Comme je l'ai dit, je ne veux pas juger, et je m'excuse si ce que je dis semble être un parti pris, je donne une observation. Certains réformés pensent que l'Eglise catholique est tellement autoritaire qu'elle en est mortifère ; certains catholiques pensent que l'Eglise réformée est à ce point inexistante que chaque protestant peut faire n'importe quoi n'importe comment... Je ne crois pas être dans ce cas. Malgré tout ce que je peux en dire, j'aime mes Eglises
Oui, tu connais bien mon diocèse, et non tu ne te trompes pas
Une rencontre IRL ? Ce serait avec joie 
Je n'ai nullement l'intention de polémiquer, et encore moins sur un vécu, quel qu'il soit !

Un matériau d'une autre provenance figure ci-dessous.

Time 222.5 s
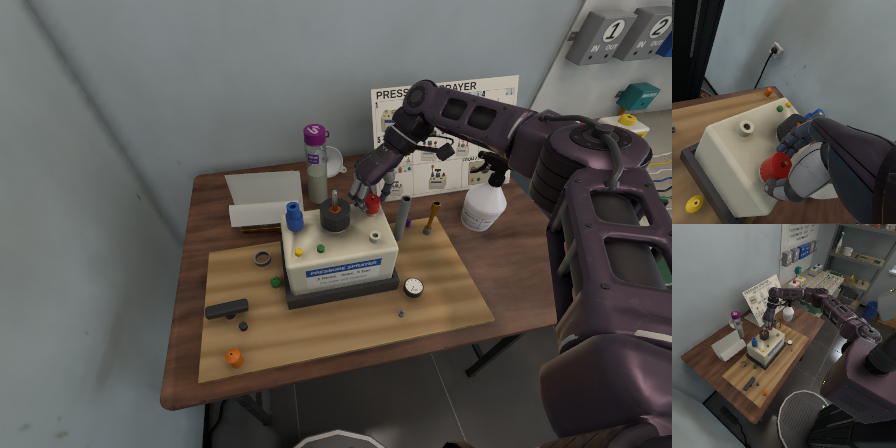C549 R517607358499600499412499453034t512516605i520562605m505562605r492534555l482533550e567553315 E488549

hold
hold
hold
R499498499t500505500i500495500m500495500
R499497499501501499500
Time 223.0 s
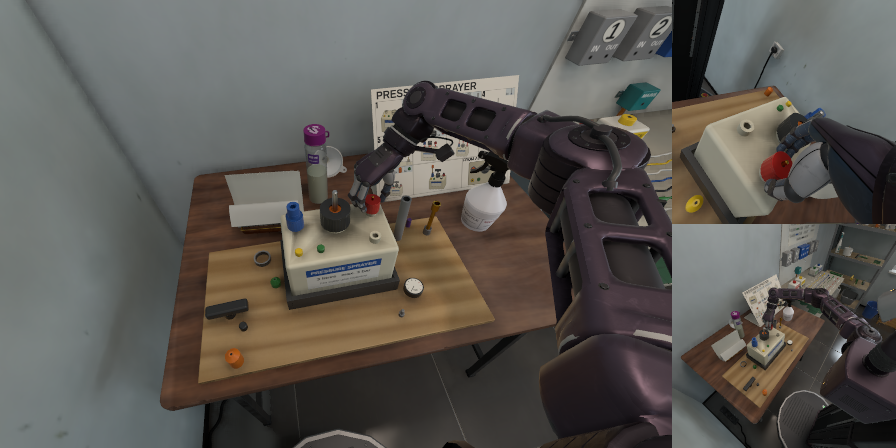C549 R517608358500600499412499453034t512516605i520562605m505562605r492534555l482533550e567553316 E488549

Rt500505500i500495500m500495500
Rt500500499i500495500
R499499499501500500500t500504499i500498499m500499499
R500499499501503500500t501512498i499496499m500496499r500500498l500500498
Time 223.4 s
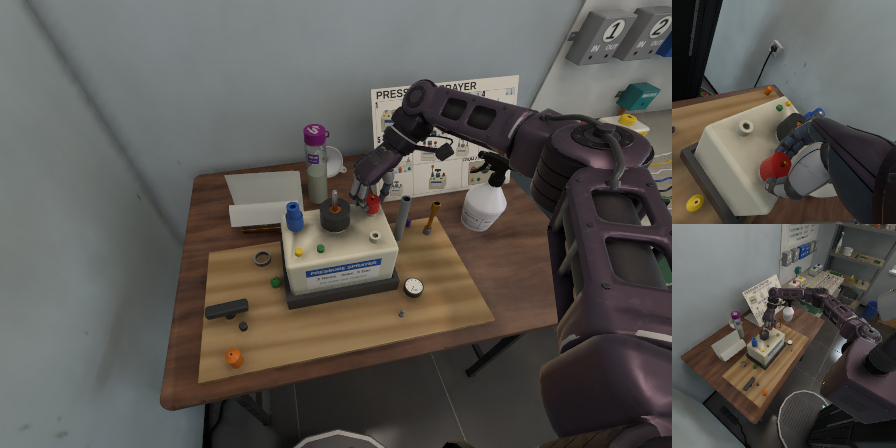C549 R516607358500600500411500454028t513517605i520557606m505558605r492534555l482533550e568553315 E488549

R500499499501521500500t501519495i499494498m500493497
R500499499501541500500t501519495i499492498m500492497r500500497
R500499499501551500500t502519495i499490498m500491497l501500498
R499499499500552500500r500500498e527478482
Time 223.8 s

Je pars simplement de ce que tu présentes comme vécu, et présente mon point de vue (qui rejoint souvent, étonnamment, ce que propose l'Église catholique, simplement parce que c'est ce que je crois et essaie de vivre) à partir de là. Je ne nie ni ne conteste nullement ce que tu as vécu, et ton point de vue, comme en grand écart entre ces deux traditions chrétiennes, m'intéresse vivement... c'est d'ailleurs pour cela que je te lis et commente
Je n'ai vu de ta part aucun jugement, aucun parti pris contre qui que ce soit. J'espère que tu n'en as pas lu non plus chez moi ! Ce n'était pas mon but en tous cas...
Pour l'IRL, c'est quand tu veux, avec qui tu veux (comme, par exemple, ton cher mari et tes non moins chers enfants), et où tu veux !

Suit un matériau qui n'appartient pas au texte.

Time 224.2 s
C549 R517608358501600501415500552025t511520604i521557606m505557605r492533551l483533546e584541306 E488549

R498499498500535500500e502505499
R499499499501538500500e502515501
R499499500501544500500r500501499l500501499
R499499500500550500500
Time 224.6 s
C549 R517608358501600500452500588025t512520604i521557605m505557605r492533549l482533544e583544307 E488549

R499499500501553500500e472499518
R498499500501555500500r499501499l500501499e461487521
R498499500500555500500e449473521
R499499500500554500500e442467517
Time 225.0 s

En tant que futur infirmier je pense beaucoup à l'approche de notre société sur l'embryon en ce moment.
Sur le blog des Sacritains vous avez posté ce commentaire : "Il y a quelques temps, le Chafouin disait dans un de ses billets : "quand un médecin pratique une IVG, c'est légal et même parfois encouragé. Quand une mère tue son nourrisson, c'est un crime des plus abominables". Je trouve que cette comparaison donne un bon aperçu de la schizophrénie de la société dans laquelle on vit..."
Schizophrénie... vous résumez bien ma pensée.

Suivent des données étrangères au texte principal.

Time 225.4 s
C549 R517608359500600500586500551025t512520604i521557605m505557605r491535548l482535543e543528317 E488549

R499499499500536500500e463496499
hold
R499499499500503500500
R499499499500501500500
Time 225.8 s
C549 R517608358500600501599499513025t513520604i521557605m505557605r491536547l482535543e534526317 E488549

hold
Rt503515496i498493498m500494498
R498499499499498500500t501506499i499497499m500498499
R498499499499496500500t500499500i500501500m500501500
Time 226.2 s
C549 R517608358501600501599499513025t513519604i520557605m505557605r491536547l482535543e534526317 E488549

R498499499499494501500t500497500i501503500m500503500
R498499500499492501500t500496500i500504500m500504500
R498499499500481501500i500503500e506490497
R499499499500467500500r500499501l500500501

@ Olivier C : et cela m'est régulièrement confirmé...
Cela paraît aussi "normal" même si c'est dramatique, d'avoir recours à une interruption de grossesse, que monstrueux d'éliminer un bébé.
Quand j'entends des gens réclamer la prison à vie (ou pire) pour des mamans qui sont jugées pour homicide, alors que les mêmes trouvent ça logique de ne pas enfanter un trisomique, je me dis que nous autres chrétiens avons fort à faire pour proclamer le message d'amour du Christ et la miséricorde de Dieu...
"et ne dépiste que la trisomie 21": non, l'amniocentèse dépiste toute anomalie chromosomique, entre autres les trisomies 13 et 18 (on peut légitimement vouloir poursuivre sa grossesse dans le premier cas mais pas dans les deux autres). D'autre part, si le risque d'anomalie est très important on peut vouloir avoir une certitude, non pas pour décider d'interrompre la grossesse mais pour avoir le temps de se préparer, de contacter des spécialistes, des associations, d'autres parents, bref pour avoir le sentiment de ne pas attendre passivement, seul et dans l'angoisse). Cela reste une décision difficile, bien entendu, compte tenu du risque faible mais non négligeable de faire une fausse couche.
Sinon, pas besoin d'objection de conscience pour refuser l'amniocentèse, elle n'est JAMAIS obligatoire (seulement recommandée quand le risque intégré est supérieur à 1/250).
@ Marie T : Merci pour ces précisions. Il est vrai que l'amniocentèse permet une analyse complète, ce que ne permet pas (et de loin) le HT21.
Quant à refuser l'amniocentèse, je sais qu'on peut toujours. Mais le "processus de décision" est ainsi fait que le refus semble difficile.